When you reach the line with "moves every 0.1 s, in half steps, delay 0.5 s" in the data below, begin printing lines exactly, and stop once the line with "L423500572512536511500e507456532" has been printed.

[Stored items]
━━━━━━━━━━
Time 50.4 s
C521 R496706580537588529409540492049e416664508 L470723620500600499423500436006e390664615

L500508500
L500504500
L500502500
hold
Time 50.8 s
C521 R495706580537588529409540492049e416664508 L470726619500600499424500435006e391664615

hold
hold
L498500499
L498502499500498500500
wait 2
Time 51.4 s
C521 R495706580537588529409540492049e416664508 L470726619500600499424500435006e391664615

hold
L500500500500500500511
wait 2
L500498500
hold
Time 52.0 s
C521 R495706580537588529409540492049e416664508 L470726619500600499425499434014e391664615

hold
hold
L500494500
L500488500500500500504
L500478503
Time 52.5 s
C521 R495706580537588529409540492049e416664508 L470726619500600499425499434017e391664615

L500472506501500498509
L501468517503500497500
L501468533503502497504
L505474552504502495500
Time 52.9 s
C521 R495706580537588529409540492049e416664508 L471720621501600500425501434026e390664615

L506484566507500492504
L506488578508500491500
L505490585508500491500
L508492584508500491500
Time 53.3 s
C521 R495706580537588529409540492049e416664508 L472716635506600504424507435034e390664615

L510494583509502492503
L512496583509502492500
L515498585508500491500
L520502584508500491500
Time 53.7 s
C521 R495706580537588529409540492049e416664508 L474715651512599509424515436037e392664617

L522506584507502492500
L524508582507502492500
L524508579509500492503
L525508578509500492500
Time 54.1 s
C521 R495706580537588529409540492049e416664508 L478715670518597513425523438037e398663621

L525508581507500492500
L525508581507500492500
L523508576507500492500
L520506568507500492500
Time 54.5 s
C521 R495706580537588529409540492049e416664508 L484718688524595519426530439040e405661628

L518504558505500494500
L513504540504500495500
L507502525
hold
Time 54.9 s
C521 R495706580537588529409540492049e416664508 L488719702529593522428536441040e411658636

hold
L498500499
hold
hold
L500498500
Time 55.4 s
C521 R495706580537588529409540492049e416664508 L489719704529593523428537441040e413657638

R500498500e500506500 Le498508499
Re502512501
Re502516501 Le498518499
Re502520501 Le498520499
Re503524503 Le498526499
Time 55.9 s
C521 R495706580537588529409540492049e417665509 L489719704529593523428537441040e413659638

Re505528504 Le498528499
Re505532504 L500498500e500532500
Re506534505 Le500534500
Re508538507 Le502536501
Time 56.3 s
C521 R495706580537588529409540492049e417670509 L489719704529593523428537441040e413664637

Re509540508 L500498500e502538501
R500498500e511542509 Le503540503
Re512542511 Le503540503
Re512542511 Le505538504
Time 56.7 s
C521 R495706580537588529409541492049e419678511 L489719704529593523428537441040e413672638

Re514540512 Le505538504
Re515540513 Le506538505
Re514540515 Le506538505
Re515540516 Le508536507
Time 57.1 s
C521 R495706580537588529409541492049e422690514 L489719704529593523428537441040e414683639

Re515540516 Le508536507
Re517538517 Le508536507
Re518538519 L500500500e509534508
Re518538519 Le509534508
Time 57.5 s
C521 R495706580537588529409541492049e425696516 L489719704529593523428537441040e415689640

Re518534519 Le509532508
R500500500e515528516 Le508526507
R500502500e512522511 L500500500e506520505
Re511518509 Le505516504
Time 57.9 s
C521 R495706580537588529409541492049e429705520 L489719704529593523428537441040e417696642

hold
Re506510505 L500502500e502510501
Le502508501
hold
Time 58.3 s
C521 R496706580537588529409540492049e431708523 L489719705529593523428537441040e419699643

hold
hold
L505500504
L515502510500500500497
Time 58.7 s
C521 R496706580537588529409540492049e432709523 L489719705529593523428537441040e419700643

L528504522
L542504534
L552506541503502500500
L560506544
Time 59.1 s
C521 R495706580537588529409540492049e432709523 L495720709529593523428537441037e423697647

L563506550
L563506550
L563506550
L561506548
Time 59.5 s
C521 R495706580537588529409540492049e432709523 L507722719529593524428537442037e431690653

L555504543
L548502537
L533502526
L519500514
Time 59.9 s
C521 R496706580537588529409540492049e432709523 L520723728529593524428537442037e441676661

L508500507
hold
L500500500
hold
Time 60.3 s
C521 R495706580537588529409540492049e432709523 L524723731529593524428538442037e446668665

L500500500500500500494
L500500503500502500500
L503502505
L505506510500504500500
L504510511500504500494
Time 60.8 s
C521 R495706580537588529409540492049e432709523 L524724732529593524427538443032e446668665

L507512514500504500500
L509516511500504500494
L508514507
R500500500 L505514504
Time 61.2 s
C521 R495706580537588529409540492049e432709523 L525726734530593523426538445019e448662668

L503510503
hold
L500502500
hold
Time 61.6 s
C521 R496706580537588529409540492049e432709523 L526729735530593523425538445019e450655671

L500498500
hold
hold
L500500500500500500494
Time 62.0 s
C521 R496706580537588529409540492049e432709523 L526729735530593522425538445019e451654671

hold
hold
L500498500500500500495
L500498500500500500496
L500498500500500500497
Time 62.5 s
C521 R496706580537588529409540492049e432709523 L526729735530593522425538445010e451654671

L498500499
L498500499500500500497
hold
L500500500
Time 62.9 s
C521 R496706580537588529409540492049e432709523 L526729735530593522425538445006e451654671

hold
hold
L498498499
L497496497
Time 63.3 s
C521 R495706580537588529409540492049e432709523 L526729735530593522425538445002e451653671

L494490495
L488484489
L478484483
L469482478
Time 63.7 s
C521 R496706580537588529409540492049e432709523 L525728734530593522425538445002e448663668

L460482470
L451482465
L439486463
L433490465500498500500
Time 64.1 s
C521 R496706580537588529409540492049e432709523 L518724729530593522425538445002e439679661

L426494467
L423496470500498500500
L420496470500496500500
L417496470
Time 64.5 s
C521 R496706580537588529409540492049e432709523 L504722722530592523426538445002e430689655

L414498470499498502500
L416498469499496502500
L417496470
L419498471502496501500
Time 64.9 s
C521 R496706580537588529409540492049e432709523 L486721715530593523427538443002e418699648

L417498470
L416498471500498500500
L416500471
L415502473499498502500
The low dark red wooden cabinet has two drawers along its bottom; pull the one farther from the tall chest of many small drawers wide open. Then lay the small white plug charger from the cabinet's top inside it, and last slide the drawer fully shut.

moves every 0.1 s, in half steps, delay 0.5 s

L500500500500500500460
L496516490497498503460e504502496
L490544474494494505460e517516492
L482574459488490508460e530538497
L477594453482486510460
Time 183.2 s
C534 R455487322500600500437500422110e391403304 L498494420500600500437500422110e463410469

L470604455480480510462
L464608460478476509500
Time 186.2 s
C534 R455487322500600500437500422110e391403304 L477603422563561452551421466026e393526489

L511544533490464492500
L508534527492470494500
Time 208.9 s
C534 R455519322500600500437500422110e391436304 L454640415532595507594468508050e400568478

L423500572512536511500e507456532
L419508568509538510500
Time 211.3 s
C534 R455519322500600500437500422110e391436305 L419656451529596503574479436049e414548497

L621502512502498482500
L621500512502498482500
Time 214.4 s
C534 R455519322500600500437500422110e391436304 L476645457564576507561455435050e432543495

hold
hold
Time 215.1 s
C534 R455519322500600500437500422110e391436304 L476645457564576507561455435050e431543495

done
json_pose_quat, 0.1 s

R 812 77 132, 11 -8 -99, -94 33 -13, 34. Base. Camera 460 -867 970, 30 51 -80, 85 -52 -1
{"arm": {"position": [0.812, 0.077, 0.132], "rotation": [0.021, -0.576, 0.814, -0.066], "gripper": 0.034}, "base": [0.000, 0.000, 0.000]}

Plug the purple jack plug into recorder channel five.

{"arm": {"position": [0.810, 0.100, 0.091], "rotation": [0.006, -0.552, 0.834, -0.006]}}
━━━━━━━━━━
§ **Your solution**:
moves every 0.1 s, in half steps, delay 0.5 s

L500500500500500500460
L496516490497498503460e504502496
L490544474494494505460e517516492
L482574459488490508460e530538497
L477594453482486510460
Time 183.2 s
C534 R455487322500600500437500422110e391403304 L498494420500600500437500422110e463410469

L470604455480480510462
L464608460478476509500
Time 186.2 s
C534 R455487322500600500437500422110e391403304 L477603422563561452551421466026e393526489

L511544533490464492500
L508534527492470494500
Time 208.9 s
C534 R455519322500600500437500422110e391436304 L454640415532595507594468508050e400568478

L423500572512536511500e507456532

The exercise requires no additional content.